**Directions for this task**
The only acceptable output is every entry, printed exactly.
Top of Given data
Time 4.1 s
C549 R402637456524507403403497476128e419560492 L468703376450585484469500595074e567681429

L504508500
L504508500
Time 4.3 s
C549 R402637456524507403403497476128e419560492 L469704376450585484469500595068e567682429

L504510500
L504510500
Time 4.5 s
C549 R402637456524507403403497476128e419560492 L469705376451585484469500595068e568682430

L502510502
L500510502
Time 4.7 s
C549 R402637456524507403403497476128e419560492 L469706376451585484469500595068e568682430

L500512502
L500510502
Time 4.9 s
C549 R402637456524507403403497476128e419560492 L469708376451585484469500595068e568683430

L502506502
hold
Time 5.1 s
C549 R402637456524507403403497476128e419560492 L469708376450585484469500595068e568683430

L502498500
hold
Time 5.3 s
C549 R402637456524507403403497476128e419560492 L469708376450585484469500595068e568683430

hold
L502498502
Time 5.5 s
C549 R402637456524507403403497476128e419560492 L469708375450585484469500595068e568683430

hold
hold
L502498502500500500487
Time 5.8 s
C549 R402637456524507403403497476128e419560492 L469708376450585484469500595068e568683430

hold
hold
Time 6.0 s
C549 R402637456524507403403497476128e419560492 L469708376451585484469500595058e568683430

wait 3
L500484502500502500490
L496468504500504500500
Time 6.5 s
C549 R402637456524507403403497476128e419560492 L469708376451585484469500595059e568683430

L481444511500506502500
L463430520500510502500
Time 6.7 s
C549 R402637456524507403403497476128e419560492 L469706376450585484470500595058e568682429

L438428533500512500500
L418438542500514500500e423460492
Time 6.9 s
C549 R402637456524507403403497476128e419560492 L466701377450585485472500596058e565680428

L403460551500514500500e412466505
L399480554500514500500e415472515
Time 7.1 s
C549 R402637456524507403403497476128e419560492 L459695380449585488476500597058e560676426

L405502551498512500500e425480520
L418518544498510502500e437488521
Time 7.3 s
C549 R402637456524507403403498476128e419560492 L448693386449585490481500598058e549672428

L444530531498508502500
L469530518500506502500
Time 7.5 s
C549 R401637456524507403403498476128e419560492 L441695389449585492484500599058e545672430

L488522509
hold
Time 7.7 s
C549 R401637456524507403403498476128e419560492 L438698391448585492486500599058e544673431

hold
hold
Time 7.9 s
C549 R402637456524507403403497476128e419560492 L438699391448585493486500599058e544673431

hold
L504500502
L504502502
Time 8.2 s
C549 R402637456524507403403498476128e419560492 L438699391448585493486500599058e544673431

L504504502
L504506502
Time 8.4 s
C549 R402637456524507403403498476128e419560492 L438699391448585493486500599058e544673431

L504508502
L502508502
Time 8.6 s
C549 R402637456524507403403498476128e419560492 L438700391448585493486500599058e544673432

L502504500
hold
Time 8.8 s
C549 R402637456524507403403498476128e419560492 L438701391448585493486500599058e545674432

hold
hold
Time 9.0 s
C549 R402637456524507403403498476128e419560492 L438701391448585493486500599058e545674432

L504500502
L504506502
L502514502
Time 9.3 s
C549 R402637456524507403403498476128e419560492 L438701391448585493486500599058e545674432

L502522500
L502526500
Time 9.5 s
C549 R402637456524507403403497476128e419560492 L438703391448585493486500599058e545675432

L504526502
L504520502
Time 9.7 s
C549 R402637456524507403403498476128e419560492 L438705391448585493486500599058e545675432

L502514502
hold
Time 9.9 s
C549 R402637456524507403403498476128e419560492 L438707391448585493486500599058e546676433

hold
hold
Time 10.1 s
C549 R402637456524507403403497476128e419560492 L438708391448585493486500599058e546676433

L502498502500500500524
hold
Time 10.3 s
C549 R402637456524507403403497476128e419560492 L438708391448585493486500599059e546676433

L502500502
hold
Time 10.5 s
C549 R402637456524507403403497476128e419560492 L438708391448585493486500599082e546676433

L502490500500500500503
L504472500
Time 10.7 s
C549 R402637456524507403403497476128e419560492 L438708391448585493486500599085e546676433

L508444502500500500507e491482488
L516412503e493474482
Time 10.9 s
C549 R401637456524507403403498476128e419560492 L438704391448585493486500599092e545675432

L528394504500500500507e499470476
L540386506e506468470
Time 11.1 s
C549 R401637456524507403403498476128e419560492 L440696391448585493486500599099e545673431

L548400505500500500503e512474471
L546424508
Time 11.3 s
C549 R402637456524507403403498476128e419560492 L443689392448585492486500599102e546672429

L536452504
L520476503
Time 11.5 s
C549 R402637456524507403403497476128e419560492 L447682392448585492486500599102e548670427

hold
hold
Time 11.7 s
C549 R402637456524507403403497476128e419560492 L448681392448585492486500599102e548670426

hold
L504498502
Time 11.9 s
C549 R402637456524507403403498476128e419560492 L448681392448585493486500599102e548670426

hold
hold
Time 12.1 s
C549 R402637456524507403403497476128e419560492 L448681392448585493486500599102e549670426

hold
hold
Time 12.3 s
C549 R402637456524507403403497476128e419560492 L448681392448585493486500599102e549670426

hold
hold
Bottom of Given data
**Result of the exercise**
Time 4.1 s
C549 R402637456524507403403497476128e419560492 L468703376450585484469500595074e567681429

L504508500
L504508500
Time 4.3 s
C549 R402637456524507403403497476128e419560492 L469704376450585484469500595068e567682429

L504510500
L504510500
Time 4.5 s
C549 R402637456524507403403497476128e419560492 L469705376451585484469500595068e568682430

L502510502
L500510502
Time 4.7 s
C549 R402637456524507403403497476128e419560492 L469706376451585484469500595068e568682430

L500512502
L500510502
Time 4.9 s
C549 R402637456524507403403497476128e419560492 L469708376451585484469500595068e568683430

L502506502
hold
Time 5.1 s
C549 R402637456524507403403497476128e419560492 L469708376450585484469500595068e568683430

L502498500
hold
Time 5.3 s
C549 R402637456524507403403497476128e419560492 L469708376450585484469500595068e568683430

hold
L502498502
Time 5.5 s
C549 R402637456524507403403497476128e419560492 L469708375450585484469500595068e568683430

hold
hold
L502498502500500500487
Time 5.8 s
C549 R402637456524507403403497476128e419560492 L469708376450585484469500595068e568683430

hold
hold
Time 6.0 s
C549 R402637456524507403403497476128e419560492 L469708376451585484469500595058e568683430

wait 3
L500484502500502500490
L496468504500504500500
Time 6.5 s
C549 R402637456524507403403497476128e419560492 L469708376451585484469500595059e568683430

L481444511500506502500
L463430520500510502500
Time 6.7 s
C549 R402637456524507403403497476128e419560492 L469706376450585484470500595058e568682429

L438428533500512500500
L418438542500514500500e423460492
Time 6.9 s
C549 R402637456524507403403497476128e419560492 L466701377450585485472500596058e565680428

L403460551500514500500e412466505
L399480554500514500500e415472515
Time 7.1 s
C549 R402637456524507403403497476128e419560492 L459695380449585488476500597058e560676426

L405502551498512500500e425480520
L418518544498510502500e437488521
Time 7.3 s
C549 R402637456524507403403498476128e419560492 L448693386449585490481500598058e549672428

L444530531498508502500
L469530518500506502500
Time 7.5 s
C549 R401637456524507403403498476128e419560492 L441695389449585492484500599058e545672430

L488522509
hold
Time 7.7 s
C549 R401637456524507403403498476128e419560492 L438698391448585492486500599058e544673431

hold
hold
Time 7.9 s
C549 R402637456524507403403497476128e419560492 L438699391448585493486500599058e544673431

hold
L504500502
L504502502
Time 8.2 s
C549 R402637456524507403403498476128e419560492 L438699391448585493486500599058e544673431

L504504502
L504506502
Time 8.4 s
C549 R402637456524507403403498476128e419560492 L438699391448585493486500599058e544673431

L504508502
L502508502
Time 8.6 s
C549 R402637456524507403403498476128e419560492 L438700391448585493486500599058e544673432

L502504500
hold
Time 8.8 s
C549 R402637456524507403403498476128e419560492 L438701391448585493486500599058e545674432

hold
hold
Time 9.0 s
C549 R402637456524507403403498476128e419560492 L438701391448585493486500599058e545674432

L504500502
L504506502
L502514502
Time 9.3 s
C549 R402637456524507403403498476128e419560492 L438701391448585493486500599058e545674432

L502522500
L502526500
Time 9.5 s
C549 R402637456524507403403497476128e419560492 L438703391448585493486500599058e545675432

L504526502
L504520502
Time 9.7 s
C549 R402637456524507403403498476128e419560492 L438705391448585493486500599058e545675432

L502514502
hold
Time 9.9 s
C549 R402637456524507403403498476128e419560492 L438707391448585493486500599058e546676433

hold
hold
Time 10.1 s
C549 R402637456524507403403497476128e419560492 L438708391448585493486500599058e546676433

L502498502500500500524
hold
Time 10.3 s
C549 R402637456524507403403497476128e419560492 L438708391448585493486500599059e546676433

L502500502
hold
Time 10.5 s
C549 R402637456524507403403497476128e419560492 L438708391448585493486500599082e546676433

L502490500500500500503
L504472500
Time 10.7 s
C549 R402637456524507403403497476128e419560492 L438708391448585493486500599085e546676433

L508444502500500500507e491482488
L516412503e493474482
Time 10.9 s
C549 R401637456524507403403498476128e419560492 L438704391448585493486500599092e545675432

L528394504500500500507e499470476
L540386506e506468470
Time 11.1 s
C549 R401637456524507403403498476128e419560492 L440696391448585493486500599099e545673431

L548400505500500500503e512474471
L546424508
Time 11.3 s
C549 R402637456524507403403498476128e419560492 L443689392448585492486500599102e546672429

L536452504
L520476503
Time 11.5 s
C549 R402637456524507403403497476128e419560492 L447682392448585492486500599102e548670427

hold
hold
Time 11.7 s
C549 R402637456524507403403497476128e419560492 L448681392448585492486500599102e548670426

hold
L504498502
Time 11.9 s
C549 R402637456524507403403498476128e419560492 L448681392448585493486500599102e548670426

hold
hold
Time 12.1 s
C549 R402637456524507403403497476128e419560492 L448681392448585493486500599102e549670426

hold
hold
Time 12.3 s
C549 R402637456524507403403497476128e419560492 L448681392448585493486500599102e549670426

hold
hold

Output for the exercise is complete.